Neurobiology of Learning and Memory | 2018
Megan L. Shipman; Sydney Trask; Mark E. Bouton; John T. Green
&NA; Several studies have examined a role for the prelimbic cortex (PL) and infralimbic cortex (IL) in free operant behavior. The general conclusion has been that PL controls goal‐directed actions (instrumental behaviors that are sensitive to reinforcer devaluation) whereas IL controls habits (instrumental behaviors that are not sensitive to reinforcer devaluation). To further examine the involvement of these regions in the expression of instrumental behavior, we first implanted male rats with bilateral guide cannulae into their PL, then trained two responses to produce a sucrose pellet reinforcer, R1 and R2, each in a distinct context.
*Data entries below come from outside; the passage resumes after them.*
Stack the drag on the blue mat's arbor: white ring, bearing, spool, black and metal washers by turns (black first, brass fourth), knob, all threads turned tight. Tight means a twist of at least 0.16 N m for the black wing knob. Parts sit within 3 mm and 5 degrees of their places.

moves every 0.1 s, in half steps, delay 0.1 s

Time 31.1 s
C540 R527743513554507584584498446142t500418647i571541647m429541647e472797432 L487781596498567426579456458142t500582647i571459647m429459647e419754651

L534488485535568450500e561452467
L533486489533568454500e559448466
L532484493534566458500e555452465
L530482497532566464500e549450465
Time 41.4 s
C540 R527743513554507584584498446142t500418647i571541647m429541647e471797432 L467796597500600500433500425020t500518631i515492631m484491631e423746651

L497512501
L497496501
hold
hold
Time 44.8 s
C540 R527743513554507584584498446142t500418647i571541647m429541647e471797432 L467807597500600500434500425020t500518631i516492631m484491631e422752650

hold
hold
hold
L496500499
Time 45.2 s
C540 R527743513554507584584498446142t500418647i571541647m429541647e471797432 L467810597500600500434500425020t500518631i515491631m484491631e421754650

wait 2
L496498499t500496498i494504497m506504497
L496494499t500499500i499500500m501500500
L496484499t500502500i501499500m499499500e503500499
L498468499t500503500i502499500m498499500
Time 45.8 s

R1 received extensive training and R2 received minimal training. Rats then received lithium chloride injections either paired or unpaired with sucrose pellets in both contexts until paired rats rejected all pellets. Following acquisition, in Experiment 1, rats received either an infusion of saline or baclofen/muscimol into the PL and were tested (in extinction) on both R1 and R2. In vehicle controls, both responses were goal‐directed actions, as indicated by their sensitivity to reinforcer devaluation. PL inactivation decreased expression of the minimally‐trained action without affecting expression of the extensively‐trained action. Experiment 2 utilized the same experimental design but with IL inactivation at test. The extensively‐trained response was again a goal‐directed action. However, now expression of the extensively‐trained goal‐directed action was suppressed by IL inactivation. The overall pattern of results suggests that the PL is involved in expression of minimally trained goal‐directed behavior while the IL is involved in expression of extensively trained goal‐directed behavior. This implies that the PL does not control all types of actions and the IL can control some types of actions. These results expand upon the traditional view that the PL controls action while the IL controls habit.